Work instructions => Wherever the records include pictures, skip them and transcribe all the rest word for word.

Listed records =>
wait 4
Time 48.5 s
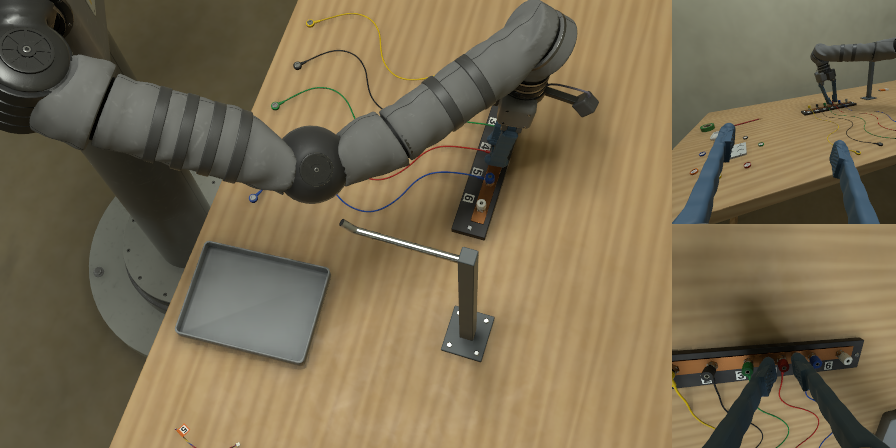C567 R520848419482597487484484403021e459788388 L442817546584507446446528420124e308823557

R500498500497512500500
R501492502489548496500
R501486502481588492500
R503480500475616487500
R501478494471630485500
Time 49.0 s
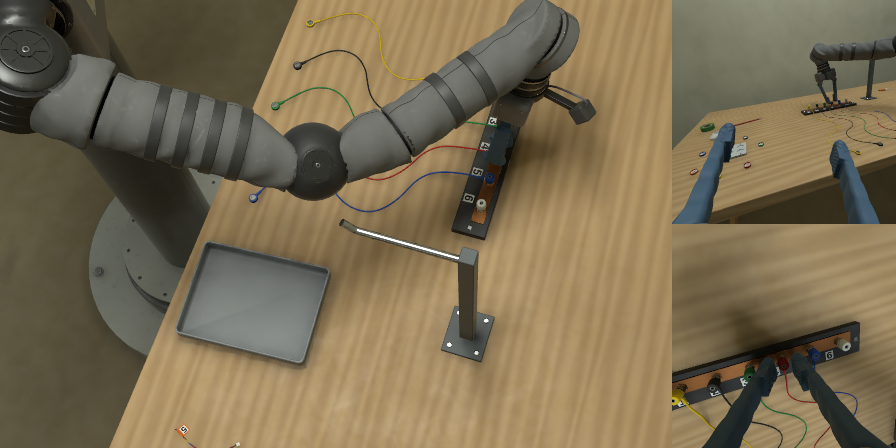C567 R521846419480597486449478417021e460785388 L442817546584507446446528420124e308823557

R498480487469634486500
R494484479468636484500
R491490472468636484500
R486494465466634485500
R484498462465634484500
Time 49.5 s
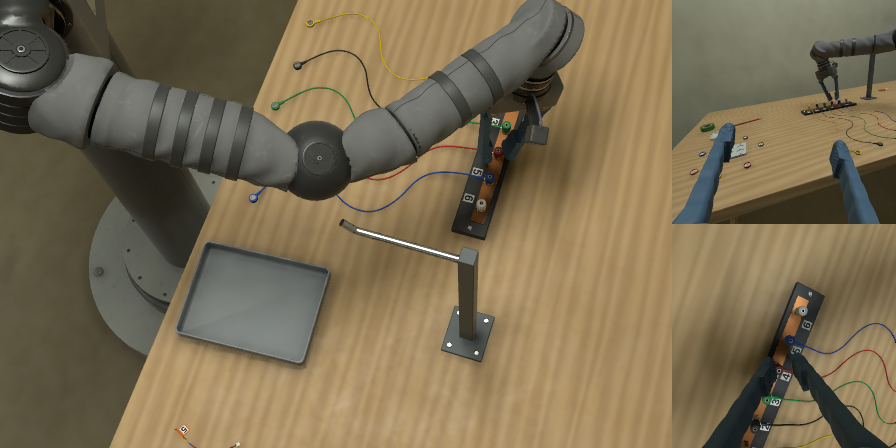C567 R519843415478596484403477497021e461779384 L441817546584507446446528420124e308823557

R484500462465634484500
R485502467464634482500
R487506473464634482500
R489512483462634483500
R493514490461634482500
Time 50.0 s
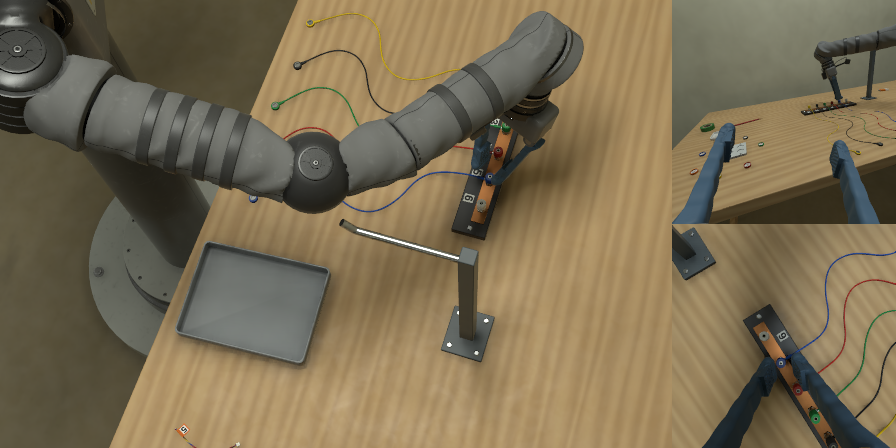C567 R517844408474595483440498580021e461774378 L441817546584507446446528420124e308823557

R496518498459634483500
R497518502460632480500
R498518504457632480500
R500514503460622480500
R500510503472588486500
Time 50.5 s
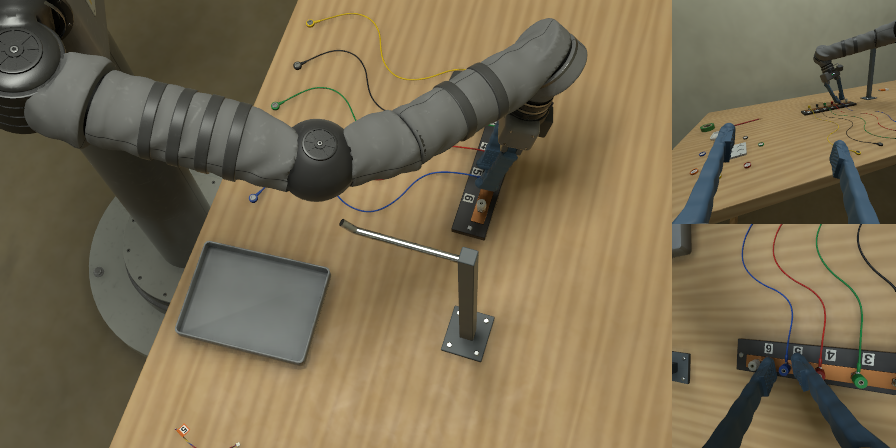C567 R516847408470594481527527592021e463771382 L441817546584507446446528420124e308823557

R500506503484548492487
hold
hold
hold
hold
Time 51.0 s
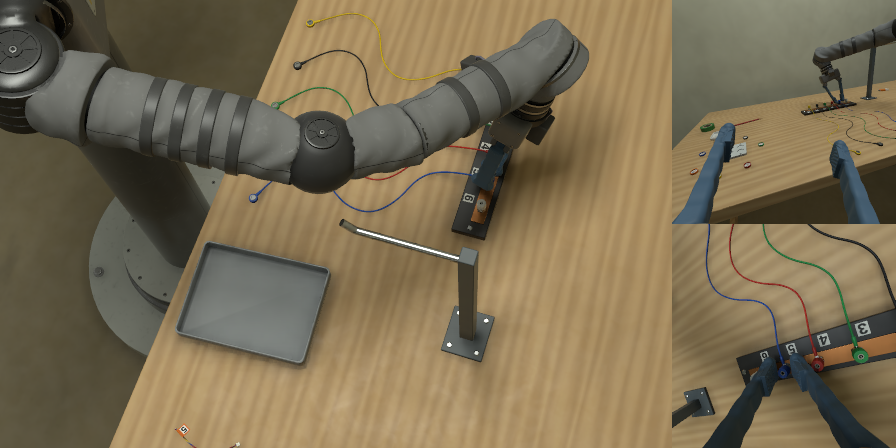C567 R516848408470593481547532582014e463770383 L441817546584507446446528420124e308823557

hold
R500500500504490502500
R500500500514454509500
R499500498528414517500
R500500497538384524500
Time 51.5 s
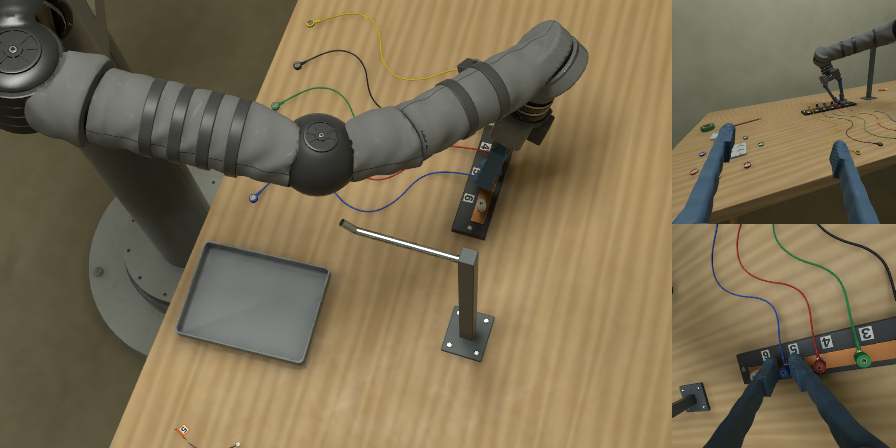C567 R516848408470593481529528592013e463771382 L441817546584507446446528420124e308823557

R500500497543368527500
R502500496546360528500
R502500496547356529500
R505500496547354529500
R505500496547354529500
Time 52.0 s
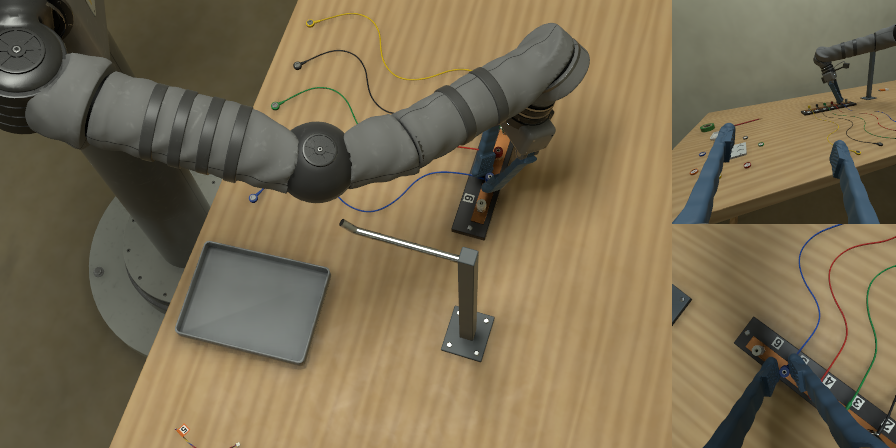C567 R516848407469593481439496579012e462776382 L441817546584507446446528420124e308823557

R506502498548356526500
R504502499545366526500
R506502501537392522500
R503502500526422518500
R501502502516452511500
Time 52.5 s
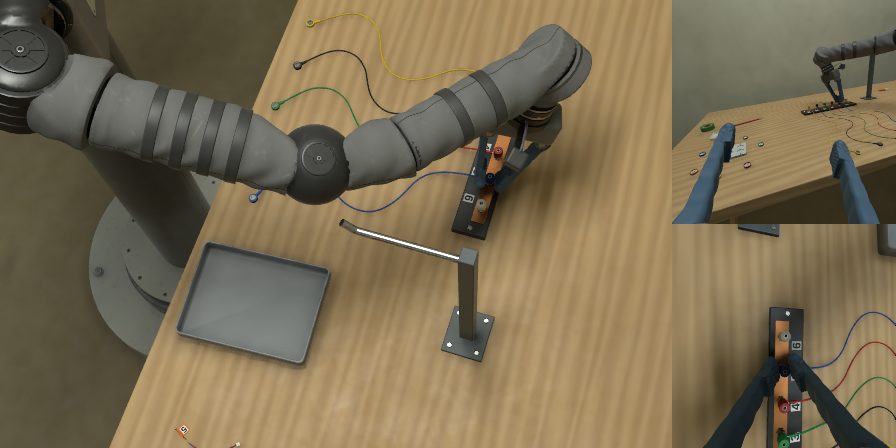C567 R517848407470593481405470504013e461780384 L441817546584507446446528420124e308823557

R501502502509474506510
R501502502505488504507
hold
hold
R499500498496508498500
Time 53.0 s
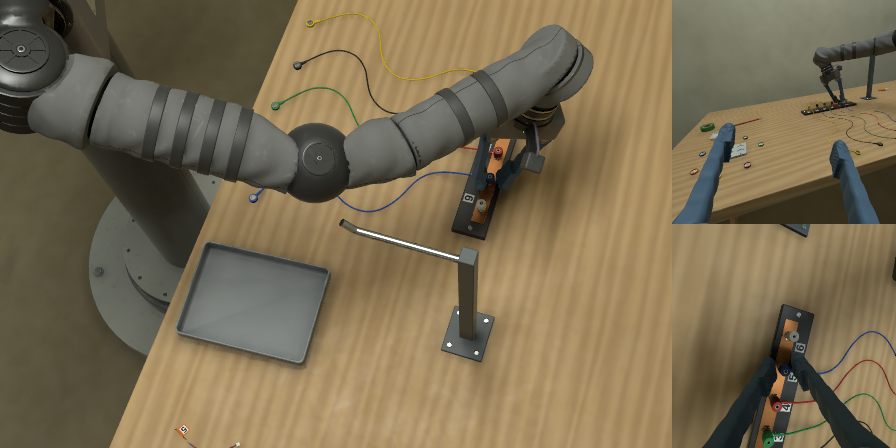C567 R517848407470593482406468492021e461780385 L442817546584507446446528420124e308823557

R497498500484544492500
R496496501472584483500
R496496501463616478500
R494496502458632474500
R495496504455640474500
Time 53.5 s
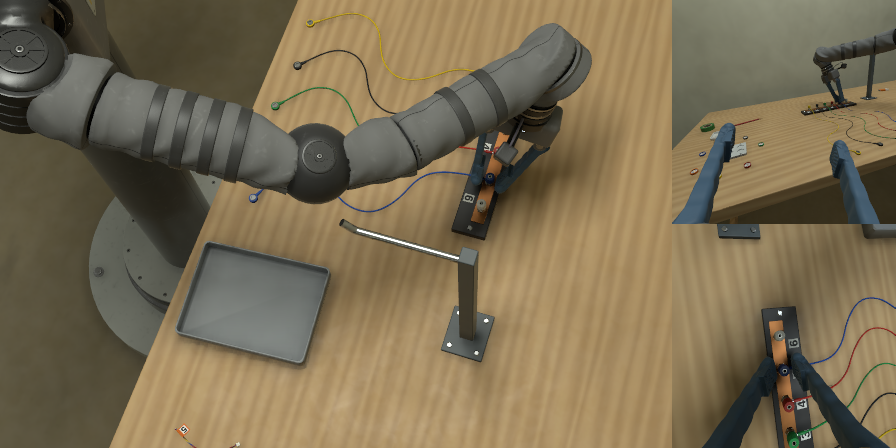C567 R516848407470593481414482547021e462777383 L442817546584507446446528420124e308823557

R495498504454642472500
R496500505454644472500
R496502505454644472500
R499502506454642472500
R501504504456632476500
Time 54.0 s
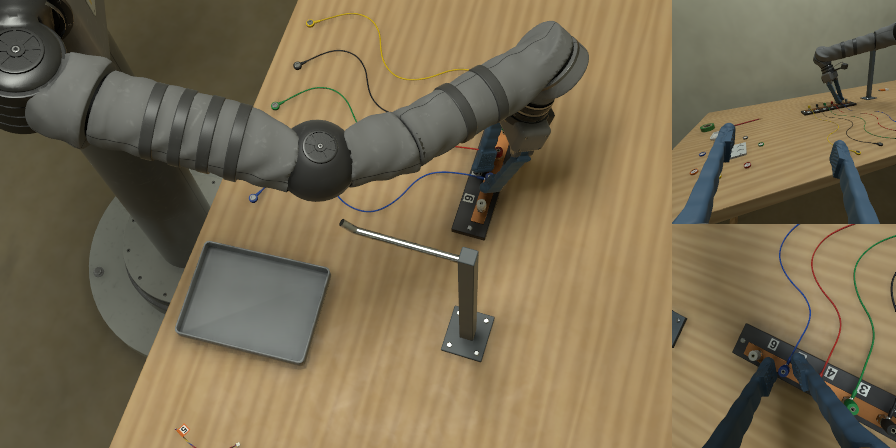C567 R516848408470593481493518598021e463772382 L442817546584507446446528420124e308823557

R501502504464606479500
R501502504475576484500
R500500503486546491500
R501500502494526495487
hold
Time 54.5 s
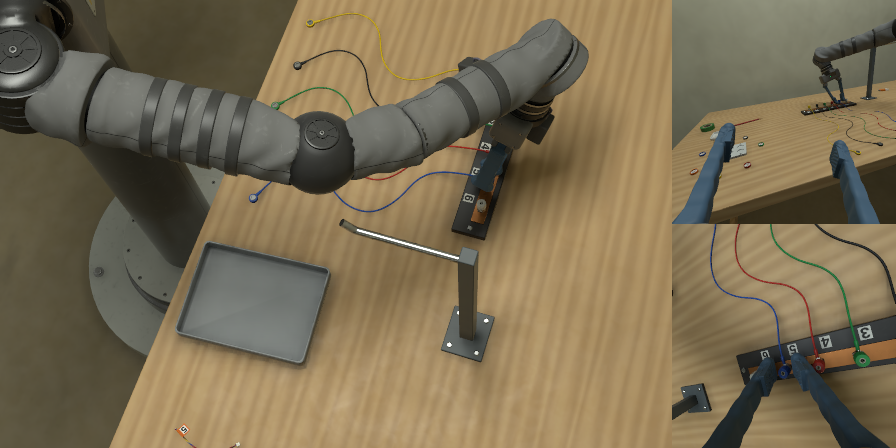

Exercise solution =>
wait 4
Time 48.5 s
C567 R520848419482597487484484403021e459788388 L442817546584507446446528420124e308823557

R500498500497512500500
R501492502489548496500
R501486502481588492500
R503480500475616487500
R501478494471630485500
Time 49.0 s
C567 R521846419480597486449478417021e460785388 L442817546584507446446528420124e308823557

R498480487469634486500
R494484479468636484500
R491490472468636484500
R486494465466634485500
R484498462465634484500
Time 49.5 s
C567 R519843415478596484403477497021e461779384 L441817546584507446446528420124e308823557

R484500462465634484500
R485502467464634482500
R487506473464634482500
R489512483462634483500
R493514490461634482500
Time 50.0 s
C567 R517844408474595483440498580021e461774378 L441817546584507446446528420124e308823557

R496518498459634483500
R497518502460632480500
R498518504457632480500
R500514503460622480500
R500510503472588486500
Time 50.5 s
C567 R516847408470594481527527592021e463771382 L441817546584507446446528420124e308823557

R500506503484548492487
hold
hold
hold
hold
Time 51.0 s
C567 R516848408470593481547532582014e463770383 L441817546584507446446528420124e308823557

hold
R500500500504490502500
R500500500514454509500
R499500498528414517500
R500500497538384524500
Time 51.5 s
C567 R516848408470593481529528592013e463771382 L441817546584507446446528420124e308823557

R500500497543368527500
R502500496546360528500
R502500496547356529500
R505500496547354529500
R505500496547354529500
Time 52.0 s
C567 R516848407469593481439496579012e462776382 L441817546584507446446528420124e308823557

R506502498548356526500
R504502499545366526500
R506502501537392522500
R503502500526422518500
R501502502516452511500
Time 52.5 s
C567 R517848407470593481405470504013e461780384 L441817546584507446446528420124e308823557

R501502502509474506510
R501502502505488504507
hold
hold
R499500498496508498500
Time 53.0 s
C567 R517848407470593482406468492021e461780385 L442817546584507446446528420124e308823557

R497498500484544492500
R496496501472584483500
R496496501463616478500
R494496502458632474500
R495496504455640474500
Time 53.5 s
C567 R516848407470593481414482547021e462777383 L442817546584507446446528420124e308823557

R495498504454642472500
R496500505454644472500
R496502505454644472500
R499502506454642472500
R501504504456632476500
Time 54.0 s
C567 R516848408470593481493518598021e463772382 L442817546584507446446528420124e308823557

R501502504464606479500
R501502504475576484500
R500500503486546491500
R501500502494526495487
hold
Time 54.5 s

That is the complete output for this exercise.